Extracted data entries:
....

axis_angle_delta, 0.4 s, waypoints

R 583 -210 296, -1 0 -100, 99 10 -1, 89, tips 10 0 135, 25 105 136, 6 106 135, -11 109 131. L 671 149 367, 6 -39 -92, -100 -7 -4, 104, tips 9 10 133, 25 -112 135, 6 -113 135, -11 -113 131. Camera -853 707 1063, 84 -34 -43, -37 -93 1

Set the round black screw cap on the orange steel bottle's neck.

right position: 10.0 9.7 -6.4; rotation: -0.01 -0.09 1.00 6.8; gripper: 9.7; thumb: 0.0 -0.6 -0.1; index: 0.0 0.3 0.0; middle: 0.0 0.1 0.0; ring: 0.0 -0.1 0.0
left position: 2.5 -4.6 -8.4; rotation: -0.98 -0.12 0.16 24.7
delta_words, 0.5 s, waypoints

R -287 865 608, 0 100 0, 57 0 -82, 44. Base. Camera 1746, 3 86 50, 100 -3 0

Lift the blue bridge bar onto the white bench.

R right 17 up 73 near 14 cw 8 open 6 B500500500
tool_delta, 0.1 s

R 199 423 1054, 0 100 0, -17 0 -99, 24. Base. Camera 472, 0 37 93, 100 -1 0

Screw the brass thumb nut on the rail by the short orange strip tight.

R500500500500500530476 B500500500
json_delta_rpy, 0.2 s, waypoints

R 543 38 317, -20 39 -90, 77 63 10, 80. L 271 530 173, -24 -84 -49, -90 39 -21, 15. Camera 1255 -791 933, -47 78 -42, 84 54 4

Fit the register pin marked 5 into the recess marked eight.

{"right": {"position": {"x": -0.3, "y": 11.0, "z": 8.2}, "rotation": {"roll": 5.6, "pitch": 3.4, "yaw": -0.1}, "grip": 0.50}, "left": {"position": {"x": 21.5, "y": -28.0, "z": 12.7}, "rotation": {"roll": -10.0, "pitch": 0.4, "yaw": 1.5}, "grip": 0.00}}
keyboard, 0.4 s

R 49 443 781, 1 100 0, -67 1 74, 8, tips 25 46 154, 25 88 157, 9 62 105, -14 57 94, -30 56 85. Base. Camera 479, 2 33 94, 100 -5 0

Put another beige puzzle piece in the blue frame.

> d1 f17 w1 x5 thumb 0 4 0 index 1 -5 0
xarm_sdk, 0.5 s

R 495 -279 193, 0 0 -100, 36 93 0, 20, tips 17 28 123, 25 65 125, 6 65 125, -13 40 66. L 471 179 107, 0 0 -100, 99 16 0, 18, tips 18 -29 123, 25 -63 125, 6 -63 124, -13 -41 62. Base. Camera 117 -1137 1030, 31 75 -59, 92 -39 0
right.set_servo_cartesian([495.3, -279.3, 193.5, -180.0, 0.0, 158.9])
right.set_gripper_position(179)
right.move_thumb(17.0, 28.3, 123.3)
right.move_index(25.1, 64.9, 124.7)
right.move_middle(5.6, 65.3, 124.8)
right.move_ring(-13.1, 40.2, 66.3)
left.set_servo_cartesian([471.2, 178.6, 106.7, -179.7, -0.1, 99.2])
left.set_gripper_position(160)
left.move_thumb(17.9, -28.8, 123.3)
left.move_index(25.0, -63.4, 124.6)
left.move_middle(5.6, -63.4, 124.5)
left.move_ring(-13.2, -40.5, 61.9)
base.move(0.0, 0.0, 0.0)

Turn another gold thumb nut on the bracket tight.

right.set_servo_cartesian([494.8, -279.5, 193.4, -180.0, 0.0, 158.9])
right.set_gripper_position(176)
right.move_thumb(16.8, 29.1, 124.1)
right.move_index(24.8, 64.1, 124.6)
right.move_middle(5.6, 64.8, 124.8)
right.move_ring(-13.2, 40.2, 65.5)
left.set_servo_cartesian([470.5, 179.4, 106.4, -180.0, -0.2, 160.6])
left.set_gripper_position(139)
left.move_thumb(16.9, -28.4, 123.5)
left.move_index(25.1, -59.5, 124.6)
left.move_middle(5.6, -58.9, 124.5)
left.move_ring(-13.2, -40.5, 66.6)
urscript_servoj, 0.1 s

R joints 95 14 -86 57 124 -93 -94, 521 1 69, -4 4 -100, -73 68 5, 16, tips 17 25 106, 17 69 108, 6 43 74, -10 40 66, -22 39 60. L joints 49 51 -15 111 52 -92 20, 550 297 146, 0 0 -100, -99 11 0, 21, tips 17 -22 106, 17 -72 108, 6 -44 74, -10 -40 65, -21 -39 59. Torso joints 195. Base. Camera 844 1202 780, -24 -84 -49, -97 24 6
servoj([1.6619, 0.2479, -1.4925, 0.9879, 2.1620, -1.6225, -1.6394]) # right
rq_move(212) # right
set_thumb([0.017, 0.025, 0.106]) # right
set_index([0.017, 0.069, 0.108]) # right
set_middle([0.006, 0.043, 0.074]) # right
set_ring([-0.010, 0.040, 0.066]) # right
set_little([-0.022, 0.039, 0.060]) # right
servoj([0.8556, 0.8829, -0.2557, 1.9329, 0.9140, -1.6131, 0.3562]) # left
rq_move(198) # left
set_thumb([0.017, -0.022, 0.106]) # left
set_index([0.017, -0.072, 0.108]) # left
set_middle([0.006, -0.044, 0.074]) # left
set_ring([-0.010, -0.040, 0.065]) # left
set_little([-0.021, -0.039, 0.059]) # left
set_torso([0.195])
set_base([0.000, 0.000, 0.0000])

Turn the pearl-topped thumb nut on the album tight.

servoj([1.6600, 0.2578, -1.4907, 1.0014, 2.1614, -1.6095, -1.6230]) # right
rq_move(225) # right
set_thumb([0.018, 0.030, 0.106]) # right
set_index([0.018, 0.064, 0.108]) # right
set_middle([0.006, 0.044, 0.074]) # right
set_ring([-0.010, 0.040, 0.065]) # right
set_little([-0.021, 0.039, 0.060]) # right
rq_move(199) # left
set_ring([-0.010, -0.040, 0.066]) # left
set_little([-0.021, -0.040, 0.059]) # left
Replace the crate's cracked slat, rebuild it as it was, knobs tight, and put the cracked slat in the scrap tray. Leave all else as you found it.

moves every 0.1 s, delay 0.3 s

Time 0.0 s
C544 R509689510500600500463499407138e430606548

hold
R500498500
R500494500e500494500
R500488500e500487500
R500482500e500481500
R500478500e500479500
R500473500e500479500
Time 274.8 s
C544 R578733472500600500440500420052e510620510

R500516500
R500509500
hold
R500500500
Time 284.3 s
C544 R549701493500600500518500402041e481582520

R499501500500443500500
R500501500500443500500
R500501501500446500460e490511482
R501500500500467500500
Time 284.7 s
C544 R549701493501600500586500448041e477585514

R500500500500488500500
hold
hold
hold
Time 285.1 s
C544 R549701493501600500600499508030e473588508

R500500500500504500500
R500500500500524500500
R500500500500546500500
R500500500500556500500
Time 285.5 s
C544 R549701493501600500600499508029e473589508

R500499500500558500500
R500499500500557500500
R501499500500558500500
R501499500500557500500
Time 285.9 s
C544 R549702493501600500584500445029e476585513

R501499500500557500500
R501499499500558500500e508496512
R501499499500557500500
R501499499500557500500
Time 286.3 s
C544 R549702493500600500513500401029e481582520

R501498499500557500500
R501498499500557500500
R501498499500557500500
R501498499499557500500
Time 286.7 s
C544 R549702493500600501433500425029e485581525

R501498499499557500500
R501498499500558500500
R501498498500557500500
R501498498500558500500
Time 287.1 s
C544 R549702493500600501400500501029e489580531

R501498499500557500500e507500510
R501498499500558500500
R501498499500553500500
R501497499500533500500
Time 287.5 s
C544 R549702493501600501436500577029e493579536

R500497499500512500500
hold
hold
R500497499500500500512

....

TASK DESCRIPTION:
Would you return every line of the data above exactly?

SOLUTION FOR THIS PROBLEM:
axis_angle_delta, 0.4 s, waypoints

R 583 -210 296, -1 0 -100, 99 10 -1, 89, tips 10 0 135, 25 105 136, 6 106 135, -11 109 131. L 671 149 367, 6 -39 -92, -100 -7 -4, 104, tips 9 10 133, 25 -112 135, 6 -113 135, -11 -113 131. Camera -853 707 1063, 84 -34 -43, -37 -93 1

Set the round black screw cap on the orange steel bottle's neck.

right position: 10.0 9.7 -6.4; rotation: -0.01 -0.09 1.00 6.8; gripper: 9.7; thumb: 0.0 -0.6 -0.1; index: 0.0 0.3 0.0; middle: 0.0 0.1 0.0; ring: 0.0 -0.1 0.0
left position: 2.5 -4.6 -8.4; rotation: -0.98 -0.12 0.16 24.7
delta_words, 0.5 s, waypoints

R -287 865 608, 0 100 0, 57 0 -82, 44. Base. Camera 1746, 3 86 50, 100 -3 0

Lift the blue bridge bar onto the white bench.

R right 17 up 73 near 14 cw 8 open 6 B500500500
tool_delta, 0.1 s

R 199 423 1054, 0 100 0, -17 0 -99, 24. Base. Camera 472, 0 37 93, 100 -1 0

Screw the brass thumb nut on the rail by the short orange strip tight.

R500500500500500530476 B500500500
json_delta_rpy, 0.2 s, waypoints

R 543 38 317, -20 39 -90, 77 63 10, 80. L 271 530 173, -24 -84 -49, -90 39 -21, 15. Camera 1255 -791 933, -47 78 -42, 84 54 4

Fit the register pin marked 5 into the recess marked eight.

{"right": {"position": {"x": -0.3, "y": 11.0, "z": 8.2}, "rotation": {"roll": 5.6, "pitch": 3.4, "yaw": -0.1}, "grip": 0.50}, "left": {"position": {"x": 21.5, "y": -28.0, "z": 12.7}, "rotation": {"roll": -10.0, "pitch": 0.4, "yaw": 1.5}, "grip": 0.00}}
keyboard, 0.4 s

R 49 443 781, 1 100 0, -67 1 74, 8, tips 25 46 154, 25 88 157, 9 62 105, -14 57 94, -30 56 85. Base. Camera 479, 2 33 94, 100 -5 0

Put another beige puzzle piece in the blue frame.

> d1 f17 w1 x5 thumb 0 4 0 index 1 -5 0
xarm_sdk, 0.5 s

R 495 -279 193, 0 0 -100, 36 93 0, 20, tips 17 28 123, 25 65 125, 6 65 125, -13 40 66. L 471 179 107, 0 0 -100, 99 16 0, 18, tips 18 -29 123, 25 -63 125, 6 -63 124, -13 -41 62. Base. Camera 117 -1137 1030, 31 75 -59, 92 -39 0
right.set_servo_cartesian([495.3, -279.3, 193.5, -180.0, 0.0, 158.9])
right.set_gripper_position(179)
right.move_thumb(17.0, 28.3, 123.3)
right.move_index(25.1, 64.9, 124.7)
right.move_middle(5.6, 65.3, 124.8)
right.move_ring(-13.1, 40.2, 66.3)
left.set_servo_cartesian([471.2, 178.6, 106.7, -179.7, -0.1, 99.2])
left.set_gripper_position(160)
left.move_thumb(17.9, -28.8, 123.3)
left.move_index(25.0, -63.4, 124.6)
left.move_middle(5.6, -63.4, 124.5)
left.move_ring(-13.2, -40.5, 61.9)
base.move(0.0, 0.0, 0.0)

Turn another gold thumb nut on the bracket tight.

right.set_servo_cartesian([494.8, -279.5, 193.4, -180.0, 0.0, 158.9])
right.set_gripper_position(176)
right.move_thumb(16.8, 29.1, 124.1)
right.move_index(24.8, 64.1, 124.6)
right.move_middle(5.6, 64.8, 124.8)
right.move_ring(-13.2, 40.2, 65.5)
left.set_servo_cartesian([470.5, 179.4, 106.4, -180.0, -0.2, 160.6])
left.set_gripper_position(139)
left.move_thumb(16.9, -28.4, 123.5)
left.move_index(25.1, -59.5, 124.6)
left.move_middle(5.6, -58.9, 124.5)
left.move_ring(-13.2, -40.5, 66.6)
urscript_servoj, 0.1 s

R joints 95 14 -86 57 124 -93 -94, 521 1 69, -4 4 -100, -73 68 5, 16, tips 17 25 106, 17 69 108, 6 43 74, -10 40 66, -22 39 60. L joints 49 51 -15 111 52 -92 20, 550 297 146, 0 0 -100, -99 11 0, 21, tips 17 -22 106, 17 -72 108, 6 -44 74, -10 -40 65, -21 -39 59. Torso joints 195. Base. Camera 844 1202 780, -24 -84 -49, -97 24 6
servoj([1.6619, 0.2479, -1.4925, 0.9879, 2.1620, -1.6225, -1.6394]) # right
rq_move(212) # right
set_thumb([0.017, 0.025, 0.106]) # right
set_index([0.017, 0.069, 0.108]) # right
set_middle([0.006, 0.043, 0.074]) # right
set_ring([-0.010, 0.040, 0.066]) # right
set_little([-0.022, 0.039, 0.060]) # right
servoj([0.8556, 0.8829, -0.2557, 1.9329, 0.9140, -1.6131, 0.3562]) # left
rq_move(198) # left
set_thumb([0.017, -0.022, 0.106]) # left
set_index([0.017, -0.072, 0.108]) # left
set_middle([0.006, -0.044, 0.074]) # left
set_ring([-0.010, -0.040, 0.065]) # left
set_little([-0.021, -0.039, 0.059]) # left
set_torso([0.195])
set_base([0.000, 0.000, 0.0000])

Turn the pearl-topped thumb nut on the album tight.

servoj([1.6600, 0.2578, -1.4907, 1.0014, 2.1614, -1.6095, -1.6230]) # right
rq_move(225) # right
set_thumb([0.018, 0.030, 0.106]) # right
set_index([0.018, 0.064, 0.108]) # right
set_middle([0.006, 0.044, 0.074]) # right
set_ring([-0.010, 0.040, 0.065]) # right
set_little([-0.021, 0.039, 0.060]) # right
rq_move(199) # left
set_ring([-0.010, -0.040, 0.066]) # left
set_little([-0.021, -0.040, 0.059]) # left
Replace the crate's cracked slat, rebuild it as it was, knobs tight, and put the cracked slat in the scrap tray. Leave all else as you found it.

moves every 0.1 s, delay 0.3 s

Time 0.0 s
C544 R509689510500600500463499407138e430606548

hold
R500498500
R500494500e500494500
R500488500e500487500
R500482500e500481500
R500478500e500479500
R500473500e500479500
Time 274.8 s
C544 R578733472500600500440500420052e510620510

R500516500
R500509500
hold
R500500500
Time 284.3 s
C544 R549701493500600500518500402041e481582520

R499501500500443500500
R500501500500443500500
R500501501500446500460e490511482
R501500500500467500500
Time 284.7 s
C544 R549701493501600500586500448041e477585514

R500500500500488500500
hold
hold
hold
Time 285.1 s
C544 R549701493501600500600499508030e473588508

R500500500500504500500
R500500500500524500500
R500500500500546500500
R500500500500556500500
Time 285.5 s
C544 R549701493501600500600499508029e473589508

R500499500500558500500
R500499500500557500500
R501499500500558500500
R501499500500557500500
Time 285.9 s
C544 R549702493501600500584500445029e476585513

R501499500500557500500
R501499499500558500500e508496512
R501499499500557500500
R501499499500557500500
Time 286.3 s
C544 R549702493500600500513500401029e481582520

R501498499500557500500
R501498499500557500500
R501498499500557500500
R501498499499557500500
Time 286.7 s
C544 R549702493500600501433500425029e485581525

R501498499499557500500
R501498499500558500500
R501498498500557500500
R501498498500558500500
Time 287.1 s
C544 R549702493500600501400500501029e489580531

R501498499500557500500e507500510
R501498499500558500500
R501498499500553500500
R501497499500533500500
Time 287.5 s
C544 R549702493501600501436500577029e493579536

R500497499500512500500
hold
hold
R500497499500500500512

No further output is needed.